After evaluating the operator's situation, the ClO2 solution was chosen for on-site ClO2 production to eliminate bacteria in the source water, stop H2S production and prevent plugging of the formation/equipment because of iron sulfide (FeS) and biofilm. In addition to the ClO2 system, the operator decided to use the scale inhibitor solution, benefiting from a single crew and saving money by using the combined solution. Table 1 shows the combined system benefits.

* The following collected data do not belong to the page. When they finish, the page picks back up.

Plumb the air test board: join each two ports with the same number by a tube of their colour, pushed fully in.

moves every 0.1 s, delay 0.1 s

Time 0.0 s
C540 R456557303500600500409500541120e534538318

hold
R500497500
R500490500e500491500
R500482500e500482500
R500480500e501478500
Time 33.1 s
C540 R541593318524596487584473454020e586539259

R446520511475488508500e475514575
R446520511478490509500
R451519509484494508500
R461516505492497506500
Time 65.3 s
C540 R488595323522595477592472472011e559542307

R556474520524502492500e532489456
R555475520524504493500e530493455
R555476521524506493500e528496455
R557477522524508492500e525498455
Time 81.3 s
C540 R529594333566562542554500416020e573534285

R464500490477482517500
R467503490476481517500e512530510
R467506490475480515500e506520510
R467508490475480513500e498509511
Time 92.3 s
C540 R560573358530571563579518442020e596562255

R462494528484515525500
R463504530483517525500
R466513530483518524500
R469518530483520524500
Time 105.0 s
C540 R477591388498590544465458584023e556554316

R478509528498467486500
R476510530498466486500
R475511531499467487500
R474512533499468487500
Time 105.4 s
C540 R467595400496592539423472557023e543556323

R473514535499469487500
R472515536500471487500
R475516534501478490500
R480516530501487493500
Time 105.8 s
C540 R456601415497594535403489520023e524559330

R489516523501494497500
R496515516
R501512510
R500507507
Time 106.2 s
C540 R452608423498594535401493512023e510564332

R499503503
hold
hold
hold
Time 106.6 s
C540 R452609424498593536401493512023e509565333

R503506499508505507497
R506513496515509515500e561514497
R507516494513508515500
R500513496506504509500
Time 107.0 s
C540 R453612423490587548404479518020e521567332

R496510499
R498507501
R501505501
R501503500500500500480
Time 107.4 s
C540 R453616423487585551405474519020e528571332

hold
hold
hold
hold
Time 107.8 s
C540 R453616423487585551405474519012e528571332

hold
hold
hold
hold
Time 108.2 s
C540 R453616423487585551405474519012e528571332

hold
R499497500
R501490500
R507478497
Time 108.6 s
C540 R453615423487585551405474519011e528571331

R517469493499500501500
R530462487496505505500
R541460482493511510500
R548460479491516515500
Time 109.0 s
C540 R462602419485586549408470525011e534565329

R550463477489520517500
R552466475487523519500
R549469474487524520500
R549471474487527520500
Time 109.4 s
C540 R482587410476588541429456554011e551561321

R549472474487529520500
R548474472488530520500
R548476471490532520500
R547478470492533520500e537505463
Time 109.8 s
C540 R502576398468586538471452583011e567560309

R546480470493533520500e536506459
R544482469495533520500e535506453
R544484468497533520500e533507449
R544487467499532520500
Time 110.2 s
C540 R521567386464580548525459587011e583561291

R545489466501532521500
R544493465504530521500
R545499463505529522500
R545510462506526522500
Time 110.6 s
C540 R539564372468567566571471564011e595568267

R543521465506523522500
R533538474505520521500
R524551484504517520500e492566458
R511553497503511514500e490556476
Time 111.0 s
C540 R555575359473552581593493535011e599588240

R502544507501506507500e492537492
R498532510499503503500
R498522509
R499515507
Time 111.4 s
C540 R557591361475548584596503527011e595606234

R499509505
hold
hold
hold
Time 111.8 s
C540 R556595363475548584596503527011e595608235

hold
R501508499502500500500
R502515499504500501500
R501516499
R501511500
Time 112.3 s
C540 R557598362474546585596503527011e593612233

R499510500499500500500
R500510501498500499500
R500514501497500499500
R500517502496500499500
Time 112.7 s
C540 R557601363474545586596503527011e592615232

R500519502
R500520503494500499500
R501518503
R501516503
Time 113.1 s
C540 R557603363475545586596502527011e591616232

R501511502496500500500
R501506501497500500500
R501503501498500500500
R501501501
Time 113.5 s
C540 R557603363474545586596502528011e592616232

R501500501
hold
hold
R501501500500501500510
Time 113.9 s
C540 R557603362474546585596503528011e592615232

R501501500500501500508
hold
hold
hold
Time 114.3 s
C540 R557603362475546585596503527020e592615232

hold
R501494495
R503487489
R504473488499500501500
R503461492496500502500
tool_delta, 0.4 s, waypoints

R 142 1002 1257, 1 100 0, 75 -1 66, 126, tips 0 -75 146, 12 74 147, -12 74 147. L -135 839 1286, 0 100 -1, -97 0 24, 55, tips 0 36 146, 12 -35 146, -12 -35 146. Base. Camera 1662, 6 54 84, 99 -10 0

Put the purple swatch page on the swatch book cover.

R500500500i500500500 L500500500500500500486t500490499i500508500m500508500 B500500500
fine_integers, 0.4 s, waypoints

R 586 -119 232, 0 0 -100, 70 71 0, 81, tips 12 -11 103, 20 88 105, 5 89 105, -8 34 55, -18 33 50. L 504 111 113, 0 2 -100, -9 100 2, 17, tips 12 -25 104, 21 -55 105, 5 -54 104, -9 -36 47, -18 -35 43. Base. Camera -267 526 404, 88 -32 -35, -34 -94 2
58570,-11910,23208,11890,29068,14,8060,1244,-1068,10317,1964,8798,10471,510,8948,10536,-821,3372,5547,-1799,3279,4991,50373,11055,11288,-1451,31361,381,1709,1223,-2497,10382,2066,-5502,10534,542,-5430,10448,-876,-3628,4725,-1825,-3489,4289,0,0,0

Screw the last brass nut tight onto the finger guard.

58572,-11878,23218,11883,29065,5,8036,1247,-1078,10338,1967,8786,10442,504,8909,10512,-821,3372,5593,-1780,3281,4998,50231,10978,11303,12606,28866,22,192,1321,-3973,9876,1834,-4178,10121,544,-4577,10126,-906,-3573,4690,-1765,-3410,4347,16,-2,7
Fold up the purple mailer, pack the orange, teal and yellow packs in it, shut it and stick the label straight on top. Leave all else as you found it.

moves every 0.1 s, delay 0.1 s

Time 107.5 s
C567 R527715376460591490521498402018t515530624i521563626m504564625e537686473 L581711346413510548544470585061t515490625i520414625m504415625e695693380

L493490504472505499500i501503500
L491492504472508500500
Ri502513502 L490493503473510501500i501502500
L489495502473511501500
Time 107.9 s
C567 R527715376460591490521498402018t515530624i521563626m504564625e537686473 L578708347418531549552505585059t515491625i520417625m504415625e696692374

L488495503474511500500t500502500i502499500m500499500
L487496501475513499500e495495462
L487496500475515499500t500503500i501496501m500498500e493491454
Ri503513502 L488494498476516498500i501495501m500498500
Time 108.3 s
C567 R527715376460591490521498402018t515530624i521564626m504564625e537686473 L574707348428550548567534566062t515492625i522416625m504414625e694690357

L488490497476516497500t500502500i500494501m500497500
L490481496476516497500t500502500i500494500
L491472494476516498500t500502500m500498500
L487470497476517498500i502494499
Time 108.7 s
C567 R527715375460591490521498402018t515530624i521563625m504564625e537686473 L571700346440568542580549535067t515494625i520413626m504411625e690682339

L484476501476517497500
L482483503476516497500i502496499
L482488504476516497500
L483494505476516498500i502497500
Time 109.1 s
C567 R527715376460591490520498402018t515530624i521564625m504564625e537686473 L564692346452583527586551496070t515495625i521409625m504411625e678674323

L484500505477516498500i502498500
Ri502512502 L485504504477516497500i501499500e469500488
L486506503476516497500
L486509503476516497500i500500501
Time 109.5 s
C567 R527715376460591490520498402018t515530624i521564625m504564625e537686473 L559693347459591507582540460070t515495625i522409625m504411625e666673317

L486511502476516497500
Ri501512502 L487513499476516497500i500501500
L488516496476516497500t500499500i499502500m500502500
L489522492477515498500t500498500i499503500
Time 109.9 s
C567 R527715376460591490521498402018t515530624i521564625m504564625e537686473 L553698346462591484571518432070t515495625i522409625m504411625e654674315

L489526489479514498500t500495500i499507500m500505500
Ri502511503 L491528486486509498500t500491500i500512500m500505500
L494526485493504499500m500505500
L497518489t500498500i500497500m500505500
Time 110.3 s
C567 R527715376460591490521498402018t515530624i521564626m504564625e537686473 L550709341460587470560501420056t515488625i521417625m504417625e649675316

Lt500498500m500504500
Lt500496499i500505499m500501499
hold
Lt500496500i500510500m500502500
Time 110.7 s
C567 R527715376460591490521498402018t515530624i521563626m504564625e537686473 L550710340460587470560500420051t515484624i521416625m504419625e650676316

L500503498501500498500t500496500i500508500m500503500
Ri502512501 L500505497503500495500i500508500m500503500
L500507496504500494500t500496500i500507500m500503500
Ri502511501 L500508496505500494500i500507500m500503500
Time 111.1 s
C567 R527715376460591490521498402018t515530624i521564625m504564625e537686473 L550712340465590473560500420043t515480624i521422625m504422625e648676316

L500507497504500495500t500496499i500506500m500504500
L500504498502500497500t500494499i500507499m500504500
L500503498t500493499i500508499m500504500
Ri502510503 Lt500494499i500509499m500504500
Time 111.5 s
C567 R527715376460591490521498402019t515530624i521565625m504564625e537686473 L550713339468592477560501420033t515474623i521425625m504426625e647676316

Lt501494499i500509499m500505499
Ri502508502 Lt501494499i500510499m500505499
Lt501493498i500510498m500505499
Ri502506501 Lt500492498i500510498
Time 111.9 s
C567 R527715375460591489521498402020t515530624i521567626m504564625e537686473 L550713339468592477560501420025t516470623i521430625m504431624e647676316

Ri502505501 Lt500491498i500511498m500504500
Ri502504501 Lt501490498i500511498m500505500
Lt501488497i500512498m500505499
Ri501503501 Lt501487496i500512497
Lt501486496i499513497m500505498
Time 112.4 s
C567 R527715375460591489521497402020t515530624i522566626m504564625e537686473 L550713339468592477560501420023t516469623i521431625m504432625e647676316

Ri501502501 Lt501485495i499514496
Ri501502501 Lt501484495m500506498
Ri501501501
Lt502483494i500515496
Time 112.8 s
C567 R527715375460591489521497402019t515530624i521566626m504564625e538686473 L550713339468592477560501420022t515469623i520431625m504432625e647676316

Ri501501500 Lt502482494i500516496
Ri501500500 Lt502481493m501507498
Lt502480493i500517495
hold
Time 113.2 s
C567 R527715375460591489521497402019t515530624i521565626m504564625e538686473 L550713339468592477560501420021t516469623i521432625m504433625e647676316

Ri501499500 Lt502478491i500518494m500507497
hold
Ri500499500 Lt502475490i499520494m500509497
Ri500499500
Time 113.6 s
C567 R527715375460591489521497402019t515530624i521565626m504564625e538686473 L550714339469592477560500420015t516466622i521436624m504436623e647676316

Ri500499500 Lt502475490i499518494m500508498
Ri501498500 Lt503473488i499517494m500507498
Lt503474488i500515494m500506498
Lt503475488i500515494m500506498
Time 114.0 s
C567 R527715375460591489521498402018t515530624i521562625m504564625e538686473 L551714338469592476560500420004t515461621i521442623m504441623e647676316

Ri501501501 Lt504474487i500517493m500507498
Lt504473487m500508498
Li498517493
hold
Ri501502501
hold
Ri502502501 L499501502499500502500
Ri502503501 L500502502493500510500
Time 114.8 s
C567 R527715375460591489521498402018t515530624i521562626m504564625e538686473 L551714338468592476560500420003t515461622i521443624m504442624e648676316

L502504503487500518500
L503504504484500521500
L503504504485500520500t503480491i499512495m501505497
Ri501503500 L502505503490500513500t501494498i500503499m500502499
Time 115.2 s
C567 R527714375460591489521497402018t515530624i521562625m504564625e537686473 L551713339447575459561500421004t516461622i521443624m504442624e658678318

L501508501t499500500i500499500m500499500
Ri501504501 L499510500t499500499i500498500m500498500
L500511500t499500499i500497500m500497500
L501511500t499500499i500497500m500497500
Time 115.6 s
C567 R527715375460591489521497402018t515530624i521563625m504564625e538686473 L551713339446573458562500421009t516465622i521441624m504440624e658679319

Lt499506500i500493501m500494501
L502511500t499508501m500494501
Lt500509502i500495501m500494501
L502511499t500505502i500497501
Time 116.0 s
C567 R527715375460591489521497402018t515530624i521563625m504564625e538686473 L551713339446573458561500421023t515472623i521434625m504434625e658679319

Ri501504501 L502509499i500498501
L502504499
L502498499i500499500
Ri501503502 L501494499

In Well 1, treated between Aug. 3 and Aug. 8, 2014, the source water analysis revealed significant bacteria concentration. The concentration of acid-producing bacteria (APB) and sulfate-reducing bacteria (SRB) is measured in bottle turns, which is a recognized American Petroleum Institute (API) method (API RP 38) to determine bacteria counts in the water.
Based on the data in Table 3, the pretreated water was "turning" five bottles of APB and one of SRB respectively at 15 and 30 days after incubation. However, after treatment with ClO2 at the tank level, bacteria was not detected in the water after the treated point or at the tank. ClO2 acts within seconds after injection within the main water transfer line. In a recycling project, flowback water will need to be treated again to ensure that only bacteria-free water is reintroduced into the wellbore.
The scale prevention treatment in New Mexico used nucleation and crystal modification to prevent scaling and can be used at temperatures up to 375 F downhole. Given the scaling tendencies for this site's water, specifically the calcite potential, a minimum of 8 parts per million (ppm) residual of the phosphonate tag was required. This residual is measured at 30 days after production starts to ensure a longer term of treatment efficacy and could be prolonged as long as the operator required. In this case, after 30 days of continuous treatment, the residual was 16.95 parts per million.
SRB and ACB are especially vulnerable to ClO2 oxidation.
ClO2 attacks the fundamental physiology of bacteria, prohibiting both anaerobic and aerobic bacteria from developing resistance, and eliminates the need to alternate biocide treatments.
ClO2 is not only an effective biocide. Its oxidizing properties will destroy H2S and FeS contaminants in the system, and is ideal for impounded produce water treatment.
Below are some objectives of the treatment and observations from the New Mexico wells. The results from Well 1 are summarized in Figures 1, 2 and 3.
The goal was to maintain consistent ClO2 residual in the tank to ensure sterilization of the water.
The systems' analyzer automatically adjusted the delivery of ClO2 on demand to maintain the target residual, which helps with on-site operations and safety.
Fluctuations were observed in the delivery rate of ClO2, and this had a direct correlation with the bacteria concentrations observed in the water. The system reacted in real time.
In Stage 1, the water was treated higher at the set point to sterilize the tanks. In most cases, a large delta shown between the analyzer set point and the residuals measured indicates that the inlet water was temporarily dirtier than the previous stages.
The system monitors every 15 minutes at all points of measure to ensure a cost-effective use of ClO2.
ClO2 has no significant impact on the pH of the fracturing fluid (see Figure 3). This is important because a high or low pH may disrupt the efficacy of the fluid. ClO2 has a limited to no effect on the pH of the fluid, is pH-tolerant and kills organisms from pH 2 to pH 10.